One of the tools you've introduced is The Sensor. How does this influence the way your team interprets external research and builds macro views compared with more traditional research workflows?

The Sensor is built on external market research, but not on the idea that bigger is always better. Instead of feeding it the largest possible dataset, we use a smaller dataset curated manually by our portfolio managers. The point is not to summarise documents faster. It is to make sure we do not miss important details, and to help us analyse how consensus and divergence evolve across research sources.

You've also developed The Mirror, which focuses on analysing internal investment discussions. What role does it play in shaping the way your team debates ideas and challenges investment convictions?
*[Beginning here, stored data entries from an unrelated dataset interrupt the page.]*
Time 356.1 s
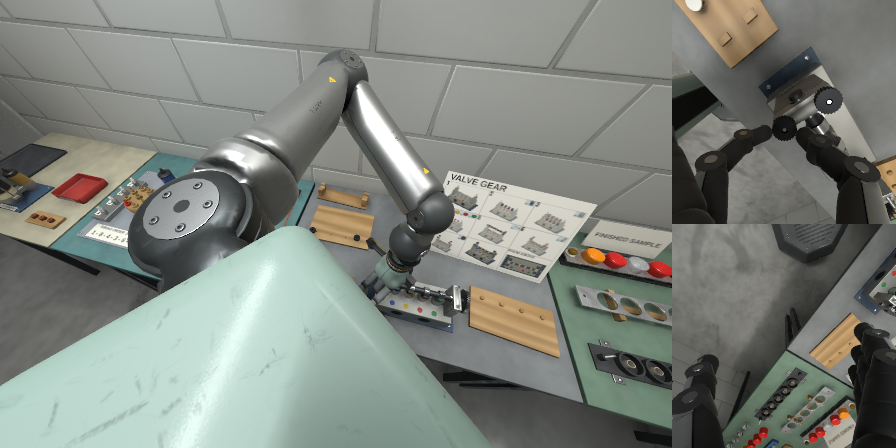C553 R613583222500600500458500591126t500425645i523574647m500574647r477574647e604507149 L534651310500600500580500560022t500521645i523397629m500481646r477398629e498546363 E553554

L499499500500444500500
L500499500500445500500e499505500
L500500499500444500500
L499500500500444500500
The Mirror is based on transcripts of our internal investment meetings. By analysing how portfolio managers discuss market developments, positions, risks and convictions, it helps us identify patterns that matter in discretionary investing: repeated narratives, weak challenge, confirmation bias or loss aversion. Its role is to make internal debate more explicit and easier to revisit.

Behavioural bias is a long-standing issue in discretionary investing. To what extent can tools like Mirror realistically help investment teams recognise and manage those biases?

It is not a perfect solution, and it would be wrong to present it as one. But it helps in two ways. First, The Mirror makes certain behavioural patterns easier to identify after the fact. Second, thanks to the observer effect, the simple fact that discussions may later be reviewed tends to improve discipline during the discussion itself. That does not remove bias, but it can reduce some of its most obvious forms.

You've described the strategy as remaining fully discretionary despite the use of AI tools such as The Sensor and The Mirror. How do you think about the balance between AI-generated insights and human judgment in portfolio management?

For us, AI is not there to give better answers. It is there to make sure we ask better questions. The Sensor and The Mirror are there to challenge, structure and enrich the decision-making process. But portfolio managers must still form their own views, draw their own conclusions and make their own investment decisions. That is by design.

Across the industry, asset managers are exploring how AI can be integrated into investment processes. Do you think macro and multi-asset strategies are particularly well suited to this kind of technology?

Yes, but there is no single model. Some firms are trying to build more systematic or agentic approaches. Others still do not want to use AI directly in investment processes. Macro and multi-asset are well suited to it because they require you to process a wide range of unstructured information, narratives and cross-asset relationships. But the key is not to do AI for the sake of AI. The key is to embed it into existing, proven processes in a way that genuinely adds value.

Looking ahead, what should investors expect from the integration of tools like The Sensor and The Mirror into macro investing - and where do you see the biggest potential impact on how investment decisions are made?

AI is not going to magically double your Sharpe ratio or create uncorrelated alpha. In fact, it can become a real risk if portfolio managers stop reflecting, stop reading full documents and stop forming their own opinions because AI appears to have done the work for them. But used intelligently, The Sensor and The Mirror can help you fight one of your worst enemies in discretionary investing: yourself.